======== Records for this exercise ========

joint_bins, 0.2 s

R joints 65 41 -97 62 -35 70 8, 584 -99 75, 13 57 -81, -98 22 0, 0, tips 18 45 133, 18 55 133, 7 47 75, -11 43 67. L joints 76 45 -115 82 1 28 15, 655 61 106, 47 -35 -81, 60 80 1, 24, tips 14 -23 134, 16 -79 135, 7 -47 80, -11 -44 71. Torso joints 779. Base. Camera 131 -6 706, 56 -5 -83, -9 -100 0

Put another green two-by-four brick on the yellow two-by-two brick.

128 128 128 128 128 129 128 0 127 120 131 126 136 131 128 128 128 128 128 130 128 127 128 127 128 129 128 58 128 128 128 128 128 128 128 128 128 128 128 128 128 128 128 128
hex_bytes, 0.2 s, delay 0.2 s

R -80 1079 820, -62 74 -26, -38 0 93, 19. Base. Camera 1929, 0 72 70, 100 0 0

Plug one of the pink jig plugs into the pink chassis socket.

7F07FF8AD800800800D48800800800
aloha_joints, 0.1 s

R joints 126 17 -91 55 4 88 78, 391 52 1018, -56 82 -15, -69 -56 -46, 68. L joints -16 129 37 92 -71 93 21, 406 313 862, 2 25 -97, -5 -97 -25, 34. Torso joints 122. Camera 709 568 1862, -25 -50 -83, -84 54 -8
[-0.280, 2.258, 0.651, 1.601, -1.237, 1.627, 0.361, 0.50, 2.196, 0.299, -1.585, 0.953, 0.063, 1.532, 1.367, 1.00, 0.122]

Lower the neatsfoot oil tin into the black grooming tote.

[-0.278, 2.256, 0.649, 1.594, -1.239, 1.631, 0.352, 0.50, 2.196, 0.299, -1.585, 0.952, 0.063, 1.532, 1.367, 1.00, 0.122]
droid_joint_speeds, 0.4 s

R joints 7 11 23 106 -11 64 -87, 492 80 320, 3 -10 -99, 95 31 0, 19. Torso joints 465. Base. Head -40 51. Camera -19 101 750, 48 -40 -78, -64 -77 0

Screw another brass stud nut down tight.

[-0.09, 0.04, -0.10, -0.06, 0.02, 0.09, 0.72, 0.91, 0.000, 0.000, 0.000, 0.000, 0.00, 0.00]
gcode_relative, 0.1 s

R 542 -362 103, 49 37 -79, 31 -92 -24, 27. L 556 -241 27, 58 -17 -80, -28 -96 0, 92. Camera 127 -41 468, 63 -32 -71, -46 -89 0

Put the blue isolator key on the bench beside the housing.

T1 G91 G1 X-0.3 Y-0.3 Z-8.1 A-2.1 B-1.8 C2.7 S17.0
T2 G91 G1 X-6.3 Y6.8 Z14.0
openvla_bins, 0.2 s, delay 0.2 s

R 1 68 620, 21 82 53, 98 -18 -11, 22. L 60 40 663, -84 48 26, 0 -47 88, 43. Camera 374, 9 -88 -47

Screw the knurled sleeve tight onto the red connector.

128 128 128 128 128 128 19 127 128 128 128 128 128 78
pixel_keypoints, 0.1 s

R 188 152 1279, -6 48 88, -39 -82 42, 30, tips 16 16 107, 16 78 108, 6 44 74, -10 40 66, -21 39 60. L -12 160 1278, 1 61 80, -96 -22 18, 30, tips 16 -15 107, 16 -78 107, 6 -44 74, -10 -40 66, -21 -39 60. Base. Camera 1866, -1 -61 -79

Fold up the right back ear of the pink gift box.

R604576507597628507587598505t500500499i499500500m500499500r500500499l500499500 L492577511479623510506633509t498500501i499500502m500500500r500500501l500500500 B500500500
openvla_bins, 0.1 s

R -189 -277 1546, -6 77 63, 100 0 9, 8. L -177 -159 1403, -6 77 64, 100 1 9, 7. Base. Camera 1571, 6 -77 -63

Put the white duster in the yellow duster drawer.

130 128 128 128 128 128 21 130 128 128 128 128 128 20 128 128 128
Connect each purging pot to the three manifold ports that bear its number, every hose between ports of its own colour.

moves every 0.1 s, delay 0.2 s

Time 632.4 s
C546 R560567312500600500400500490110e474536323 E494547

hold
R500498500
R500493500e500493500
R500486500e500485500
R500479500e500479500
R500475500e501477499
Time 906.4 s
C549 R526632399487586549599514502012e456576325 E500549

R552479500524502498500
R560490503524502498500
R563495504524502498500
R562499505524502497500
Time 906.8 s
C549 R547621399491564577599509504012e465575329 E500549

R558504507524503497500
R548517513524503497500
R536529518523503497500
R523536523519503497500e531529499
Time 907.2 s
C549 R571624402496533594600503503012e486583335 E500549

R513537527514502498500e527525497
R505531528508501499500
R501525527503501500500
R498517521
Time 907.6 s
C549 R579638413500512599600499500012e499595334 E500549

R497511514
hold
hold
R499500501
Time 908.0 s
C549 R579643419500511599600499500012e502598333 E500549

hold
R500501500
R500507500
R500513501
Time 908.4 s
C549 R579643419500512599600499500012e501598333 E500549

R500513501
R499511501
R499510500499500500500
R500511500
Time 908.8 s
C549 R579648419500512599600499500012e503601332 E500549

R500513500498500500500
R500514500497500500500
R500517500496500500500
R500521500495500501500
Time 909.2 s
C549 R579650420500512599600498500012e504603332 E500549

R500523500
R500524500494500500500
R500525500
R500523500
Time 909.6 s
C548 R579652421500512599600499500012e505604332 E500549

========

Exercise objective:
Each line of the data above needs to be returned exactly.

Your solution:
joint_bins, 0.2 s

R joints 65 41 -97 62 -35 70 8, 584 -99 75, 13 57 -81, -98 22 0, 0, tips 18 45 133, 18 55 133, 7 47 75, -11 43 67. L joints 76 45 -115 82 1 28 15, 655 61 106, 47 -35 -81, 60 80 1, 24, tips 14 -23 134, 16 -79 135, 7 -47 80, -11 -44 71. Torso joints 779. Base. Camera 131 -6 706, 56 -5 -83, -9 -100 0

Put another green two-by-four brick on the yellow two-by-two brick.

128 128 128 128 128 129 128 0 127 120 131 126 136 131 128 128 128 128 128 130 128 127 128 127 128 129 128 58 128 128 128 128 128 128 128 128 128 128 128 128 128 128 128 128
hex_bytes, 0.2 s, delay 0.2 s

R -80 1079 820, -62 74 -26, -38 0 93, 19. Base. Camera 1929, 0 72 70, 100 0 0

Plug one of the pink jig plugs into the pink chassis socket.

7F07FF8AD800800800D48800800800
aloha_joints, 0.1 s

R joints 126 17 -91 55 4 88 78, 391 52 1018, -56 82 -15, -69 -56 -46, 68. L joints -16 129 37 92 -71 93 21, 406 313 862, 2 25 -97, -5 -97 -25, 34. Torso joints 122. Camera 709 568 1862, -25 -50 -83, -84 54 -8
[-0.280, 2.258, 0.651, 1.601, -1.237, 1.627, 0.361, 0.50, 2.196, 0.299, -1.585, 0.953, 0.063, 1.532, 1.367, 1.00, 0.122]

Lower the neatsfoot oil tin into the black grooming tote.

[-0.278, 2.256, 0.649, 1.594, -1.239, 1.631, 0.352, 0.50, 2.196, 0.299, -1.585, 0.952, 0.063, 1.532, 1.367, 1.00, 0.122]
droid_joint_speeds, 0.4 s

R joints 7 11 23 106 -11 64 -87, 492 80 320, 3 -10 -99, 95 31 0, 19. Torso joints 465. Base. Head -40 51. Camera -19 101 750, 48 -40 -78, -64 -77 0

Screw another brass stud nut down tight.

[-0.09, 0.04, -0.10, -0.06, 0.02, 0.09, 0.72, 0.91, 0.000, 0.000, 0.000, 0.000, 0.00, 0.00]
gcode_relative, 0.1 s

R 542 -362 103, 49 37 -79, 31 -92 -24, 27. L 556 -241 27, 58 -17 -80, -28 -96 0, 92. Camera 127 -41 468, 63 -32 -71, -46 -89 0

Put the blue isolator key on the bench beside the housing.

T1 G91 G1 X-0.3 Y-0.3 Z-8.1 A-2.1 B-1.8 C2.7 S17.0
T2 G91 G1 X-6.3 Y6.8 Z14.0
openvla_bins, 0.2 s, delay 0.2 s

R 1 68 620, 21 82 53, 98 -18 -11, 22. L 60 40 663, -84 48 26, 0 -47 88, 43. Camera 374, 9 -88 -47

Screw the knurled sleeve tight onto the red connector.

128 128 128 128 128 128 19 127 128 128 128 128 128 78
pixel_keypoints, 0.1 s

R 188 152 1279, -6 48 88, -39 -82 42, 30, tips 16 16 107, 16 78 108, 6 44 74, -10 40 66, -21 39 60. L -12 160 1278, 1 61 80, -96 -22 18, 30, tips 16 -15 107, 16 -78 107, 6 -44 74, -10 -40 66, -21 -39 60. Base. Camera 1866, -1 -61 -79

Fold up the right back ear of the pink gift box.

R604576507597628507587598505t500500499i499500500m500499500r500500499l500499500 L492577511479623510506633509t498500501i499500502m500500500r500500501l500500500 B500500500
openvla_bins, 0.1 s

R -189 -277 1546, -6 77 63, 100 0 9, 8. L -177 -159 1403, -6 77 64, 100 1 9, 7. Base. Camera 1571, 6 -77 -63

Put the white duster in the yellow duster drawer.

130 128 128 128 128 128 21 130 128 128 128 128 128 20 128 128 128
Connect each purging pot to the three manifold ports that bear its number, every hose between ports of its own colour.

moves every 0.1 s, delay 0.2 s

Time 632.4 s
C546 R560567312500600500400500490110e474536323 E494547

hold
R500498500
R500493500e500493500
R500486500e500485500
R500479500e500479500
R500475500e501477499
Time 906.4 s
C549 R526632399487586549599514502012e456576325 E500549

R552479500524502498500
R560490503524502498500
R563495504524502498500
R562499505524502497500
Time 906.8 s
C549 R547621399491564577599509504012e465575329 E500549

R558504507524503497500
R548517513524503497500
R536529518523503497500
R523536523519503497500e531529499
Time 907.2 s
C549 R571624402496533594600503503012e486583335 E500549

R513537527514502498500e527525497
R505531528508501499500
R501525527503501500500
R498517521
Time 907.6 s
C549 R579638413500512599600499500012e499595334 E500549

R497511514
hold
hold
R499500501
Time 908.0 s
C549 R579643419500511599600499500012e502598333 E500549

hold
R500501500
R500507500
R500513501
Time 908.4 s
C549 R579643419500512599600499500012e501598333 E500549

R500513501
R499511501
R499510500499500500500
R500511500
Time 908.8 s
C549 R579648419500512599600499500012e503601332 E500549

R500513500498500500500
R500514500497500500500
R500517500496500500500
R500521500495500501500
Time 909.2 s
C549 R579650420500512599600498500012e504603332 E500549

R500523500
R500524500494500500500
R500525500
R500523500
Time 909.6 s
C548 R579652421500512599600499500012e505604332 E500549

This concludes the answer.